Architectural clarity
Redux deliberately splits responsibilities across actions, reducers, and components, so each piece has a single, well-defined job. To reiterate: Actions are just descriptions of what happened in the app, plain objects that say “a user clicked a button” or “data finished loading.” Reducers take the current state plus an action and return the next state, without worrying about how that state will be displayed. Components then focus solely on rendering the UI based on the current state and dispatching actions in response to user input.
// counter-slice.ts
const countSlice = createSlice({
name: 'counter',
initialState: { count: 0 },
reducers: {
incrementBy(state, action // <- what happened) {
state.count = state.count + action.payload; // <- next state
}
}
});
export const { incrementBy } = countSlice.actions;
// component.tsx
import { useDispatch, useSelector } from "react-redux";
import { incrementBy } from "./counter-slice.ts";
function Counter() {
const dispatch = useDispatch();
const count = useSelector(state => state.counter.count);
return <>
<p>Count is {count}</p>
<button onClick={() => dispatch(incrementBy(1))}>
Increment
</button>
</>
}
Because this separation is built into Redux’s design, the patterns are enforced rather than left to developer discipline. It also makes refactoring safer, because changing how state is structured doesn’t require rewriting all your components or event handlers. Finally, it improves reasoning: when something breaks, you know whether to look at the action creator, the reducer logic, or the component, because each one has a single concern.
This enforced separation of concerns is what gives Redux projects architectural clarity and long-term maintainability.
The Future: Redux’s Lasting Influence
Redux may no longer be the shiny new tool everyone is rushing to adopt, but its design continues to echo across the frontend ecosystem.
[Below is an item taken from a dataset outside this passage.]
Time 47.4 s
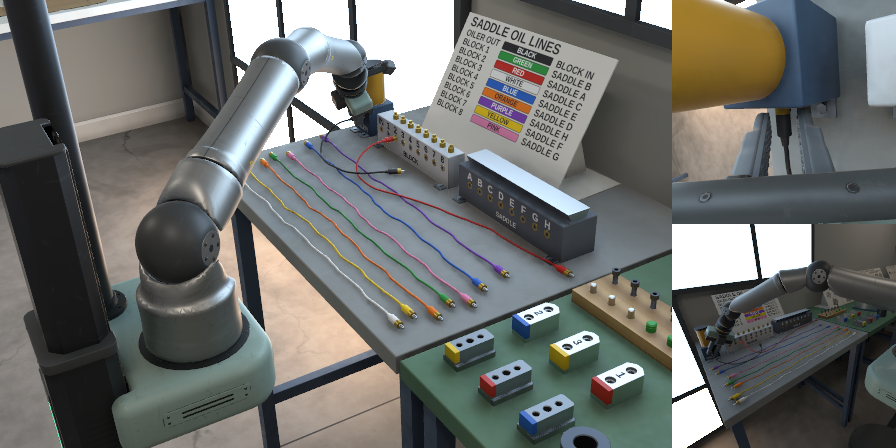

The core ideas of a single source of truth, pure state transitions, and unidirectional data flow have shaped how newer libraries think about state. Tools like Zustand (although more ergonomic but less deterministic) and Jotai look much leaner on the surface, but if you dig deeper you’ll see Redux’s fingerprints: plain actions, predictable updates, and a focus on transparency.
The Case for Redux
When you zoom out, four pillars define why Redux has stuck around: predictability (state is just data and reducers are pure), observability/debuggability (thanks to time-travel and action logging), scalability (a single store and enforced patterns help teams grow without chaos), and architectural clarity (actions, reducers, and components each have one job).
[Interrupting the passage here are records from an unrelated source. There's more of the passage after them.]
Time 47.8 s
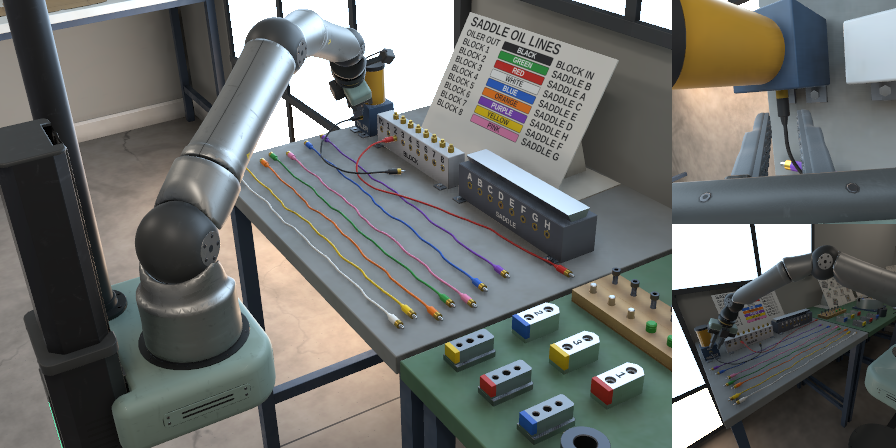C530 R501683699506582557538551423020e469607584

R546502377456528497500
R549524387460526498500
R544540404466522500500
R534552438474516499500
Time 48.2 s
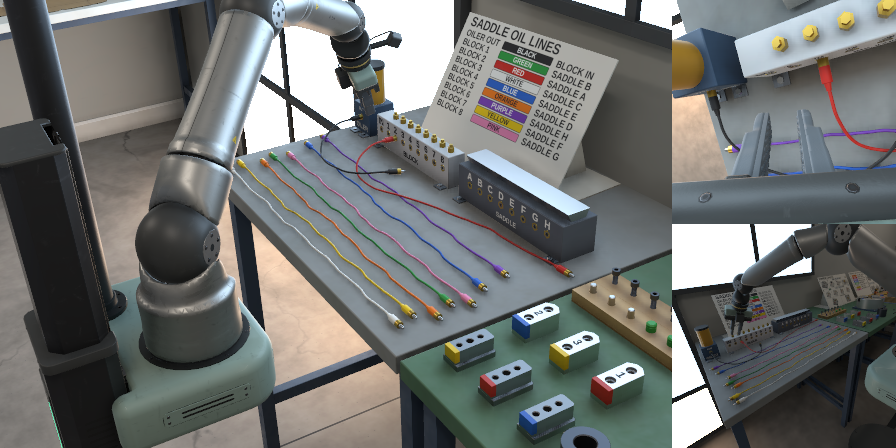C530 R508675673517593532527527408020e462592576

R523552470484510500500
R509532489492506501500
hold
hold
It isn’t a question of old versus new. Frameworks and compilers evolve, and lighter state libraries come and go. For example, using something like Zustand or Pinia, or React’s built-in Context + hooks in smaller projects, might be simpler. What endures are the principles that Redux put on the map: unidirectional data flow, strict separation of concerns, and the guarantee that state transitions are traceable.
Final thought
In a world of fleeting trends, React and Redux’s principles are timeless. Whether you’re building a small app or a massive platform, unidirectional data flow gives you the confidence to scale without fear.
Do you still use Redux in your projects? Why or why not?